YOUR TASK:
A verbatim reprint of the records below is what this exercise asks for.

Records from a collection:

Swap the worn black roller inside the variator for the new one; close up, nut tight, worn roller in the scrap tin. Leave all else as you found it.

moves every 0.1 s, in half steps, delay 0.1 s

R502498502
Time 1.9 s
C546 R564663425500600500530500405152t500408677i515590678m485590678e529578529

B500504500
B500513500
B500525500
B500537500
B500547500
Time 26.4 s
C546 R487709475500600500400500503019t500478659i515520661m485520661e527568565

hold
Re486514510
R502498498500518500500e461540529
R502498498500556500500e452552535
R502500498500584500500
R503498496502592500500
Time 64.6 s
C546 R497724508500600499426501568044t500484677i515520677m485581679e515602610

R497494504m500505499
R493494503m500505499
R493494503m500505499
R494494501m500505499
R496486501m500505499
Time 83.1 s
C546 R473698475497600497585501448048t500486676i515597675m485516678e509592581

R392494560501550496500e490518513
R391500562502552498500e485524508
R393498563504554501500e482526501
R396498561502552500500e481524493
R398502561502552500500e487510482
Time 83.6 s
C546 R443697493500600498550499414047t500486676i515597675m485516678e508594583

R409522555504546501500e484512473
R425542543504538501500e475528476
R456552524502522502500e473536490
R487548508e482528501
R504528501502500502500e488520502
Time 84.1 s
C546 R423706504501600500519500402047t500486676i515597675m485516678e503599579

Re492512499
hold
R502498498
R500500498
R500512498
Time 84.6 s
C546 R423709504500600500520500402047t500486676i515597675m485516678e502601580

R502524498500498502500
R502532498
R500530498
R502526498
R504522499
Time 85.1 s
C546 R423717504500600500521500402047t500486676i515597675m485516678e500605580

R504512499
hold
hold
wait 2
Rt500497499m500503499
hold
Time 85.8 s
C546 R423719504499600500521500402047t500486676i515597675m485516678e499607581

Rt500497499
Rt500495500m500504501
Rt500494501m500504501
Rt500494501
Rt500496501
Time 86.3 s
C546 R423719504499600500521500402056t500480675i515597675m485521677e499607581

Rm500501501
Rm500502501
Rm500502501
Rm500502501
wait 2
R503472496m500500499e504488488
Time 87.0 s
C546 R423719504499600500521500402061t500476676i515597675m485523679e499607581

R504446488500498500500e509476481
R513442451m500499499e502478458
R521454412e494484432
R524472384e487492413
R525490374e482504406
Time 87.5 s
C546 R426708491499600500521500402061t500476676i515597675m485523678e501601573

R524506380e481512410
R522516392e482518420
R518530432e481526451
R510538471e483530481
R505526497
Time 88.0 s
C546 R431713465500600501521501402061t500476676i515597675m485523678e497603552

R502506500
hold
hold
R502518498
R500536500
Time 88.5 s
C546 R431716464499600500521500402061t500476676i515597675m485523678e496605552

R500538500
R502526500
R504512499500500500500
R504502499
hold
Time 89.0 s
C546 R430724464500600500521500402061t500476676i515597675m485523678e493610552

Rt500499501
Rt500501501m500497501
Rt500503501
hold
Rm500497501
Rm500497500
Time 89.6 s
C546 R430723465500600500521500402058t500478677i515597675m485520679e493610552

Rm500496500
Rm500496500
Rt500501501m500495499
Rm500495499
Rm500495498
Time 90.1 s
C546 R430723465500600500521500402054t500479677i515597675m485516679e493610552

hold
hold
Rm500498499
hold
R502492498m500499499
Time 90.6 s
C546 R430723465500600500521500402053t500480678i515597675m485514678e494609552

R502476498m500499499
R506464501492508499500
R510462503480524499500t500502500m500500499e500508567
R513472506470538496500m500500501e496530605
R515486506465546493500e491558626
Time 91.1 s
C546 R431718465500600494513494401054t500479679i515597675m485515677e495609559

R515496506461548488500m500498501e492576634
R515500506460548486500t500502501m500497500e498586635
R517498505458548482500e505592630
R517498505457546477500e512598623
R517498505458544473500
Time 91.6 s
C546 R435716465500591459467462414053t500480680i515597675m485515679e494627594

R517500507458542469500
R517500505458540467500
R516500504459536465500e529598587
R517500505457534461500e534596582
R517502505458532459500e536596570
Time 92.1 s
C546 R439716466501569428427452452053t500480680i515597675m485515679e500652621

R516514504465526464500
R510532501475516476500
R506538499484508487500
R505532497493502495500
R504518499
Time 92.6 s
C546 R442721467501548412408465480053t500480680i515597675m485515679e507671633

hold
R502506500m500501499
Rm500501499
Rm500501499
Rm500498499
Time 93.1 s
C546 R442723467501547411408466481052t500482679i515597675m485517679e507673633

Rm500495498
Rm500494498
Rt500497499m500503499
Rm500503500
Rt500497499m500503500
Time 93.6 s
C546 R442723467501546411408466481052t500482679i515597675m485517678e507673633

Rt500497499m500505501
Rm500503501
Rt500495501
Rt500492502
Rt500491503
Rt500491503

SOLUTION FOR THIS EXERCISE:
Swap the worn black roller inside the variator for the new one; close up, nut tight, worn roller in the scrap tin. Leave all else as you found it.

moves every 0.1 s, in half steps, delay 0.1 s

R502498502
Time 1.9 s
C546 R564663425500600500530500405152t500408677i515590678m485590678e529578529

B500504500
B500513500
B500525500
B500537500
B500547500
Time 26.4 s
C546 R487709475500600500400500503019t500478659i515520661m485520661e527568565

hold
Re486514510
R502498498500518500500e461540529
R502498498500556500500e452552535
R502500498500584500500
R503498496502592500500
Time 64.6 s
C546 R497724508500600499426501568044t500484677i515520677m485581679e515602610

R497494504m500505499
R493494503m500505499
R493494503m500505499
R494494501m500505499
R496486501m500505499
Time 83.1 s
C546 R473698475497600497585501448048t500486676i515597675m485516678e509592581

R392494560501550496500e490518513
R391500562502552498500e485524508
R393498563504554501500e482526501
R396498561502552500500e481524493
R398502561502552500500e487510482
Time 83.6 s
C546 R443697493500600498550499414047t500486676i515597675m485516678e508594583

R409522555504546501500e484512473
R425542543504538501500e475528476
R456552524502522502500e473536490
R487548508e482528501
R504528501502500502500e488520502
Time 84.1 s
C546 R423706504501600500519500402047t500486676i515597675m485516678e503599579

Re492512499
hold
R502498498
R500500498
R500512498
Time 84.6 s
C546 R423709504500600500520500402047t500486676i515597675m485516678e502601580

R502524498500498502500
R502532498
R500530498
R502526498
R504522499
Time 85.1 s
C546 R423717504500600500521500402047t500486676i515597675m485516678e500605580

R504512499
hold
hold
wait 2
Rt500497499m500503499
hold
Time 85.8 s
C546 R423719504499600500521500402047t500486676i515597675m485516678e499607581

Rt500497499
Rt500495500m500504501
Rt500494501m500504501
Rt500494501
Rt500496501
Time 86.3 s
C546 R423719504499600500521500402056t500480675i515597675m485521677e499607581

Rm500501501
Rm500502501
Rm500502501
Rm500502501
wait 2
R503472496m500500499e504488488
Time 87.0 s
C546 R423719504499600500521500402061t500476676i515597675m485523679e499607581

R504446488500498500500e509476481
R513442451m500499499e502478458
R521454412e494484432
R524472384e487492413
R525490374e482504406
Time 87.5 s
C546 R426708491499600500521500402061t500476676i515597675m485523678e501601573

R524506380e481512410
R522516392e482518420
R518530432e481526451
R510538471e483530481
R505526497
Time 88.0 s
C546 R431713465500600501521501402061t500476676i515597675m485523678e497603552

R502506500
hold
hold
R502518498
R500536500
Time 88.5 s
C546 R431716464499600500521500402061t500476676i515597675m485523678e496605552

R500538500
R502526500
R504512499500500500500
R504502499
hold
Time 89.0 s
C546 R430724464500600500521500402061t500476676i515597675m485523678e493610552

Rt500499501
Rt500501501m500497501
Rt500503501
hold
Rm500497501
Rm500497500
Time 89.6 s
C546 R430723465500600500521500402058t500478677i515597675m485520679e493610552

Rm500496500
Rm500496500
Rt500501501m500495499
Rm500495499
Rm500495498
Time 90.1 s
C546 R430723465500600500521500402054t500479677i515597675m485516679e493610552

hold
hold
Rm500498499
hold
R502492498m500499499
Time 90.6 s
C546 R430723465500600500521500402053t500480678i515597675m485514678e494609552

R502476498m500499499
R506464501492508499500
R510462503480524499500t500502500m500500499e500508567
R513472506470538496500m500500501e496530605
R515486506465546493500e491558626
Time 91.1 s
C546 R431718465500600494513494401054t500479679i515597675m485515677e495609559

R515496506461548488500m500498501e492576634
R515500506460548486500t500502501m500497500e498586635
R517498505458548482500e505592630
R517498505457546477500e512598623
R517498505458544473500
Time 91.6 s
C546 R435716465500591459467462414053t500480680i515597675m485515679e494627594

R517500507458542469500
R517500505458540467500
R516500504459536465500e529598587
R517500505457534461500e534596582
R517502505458532459500e536596570
Time 92.1 s
C546 R439716466501569428427452452053t500480680i515597675m485515679e500652621

R516514504465526464500
R510532501475516476500
R506538499484508487500
R505532497493502495500
R504518499
Time 92.6 s
C546 R442721467501548412408465480053t500480680i515597675m485515679e507671633

hold
R502506500m500501499
Rm500501499
Rm500501499
Rm500498499
Time 93.1 s
C546 R442723467501547411408466481052t500482679i515597675m485517679e507673633

Rm500495498
Rm500494498
Rt500497499m500503499
Rm500503500
Rt500497499m500503500
Time 93.6 s
C546 R442723467501546411408466481052t500482679i515597675m485517678e507673633

Rt500497499m500505501
Rm500503501
Rt500495501
Rt500492502
Rt500491503
Rt500491503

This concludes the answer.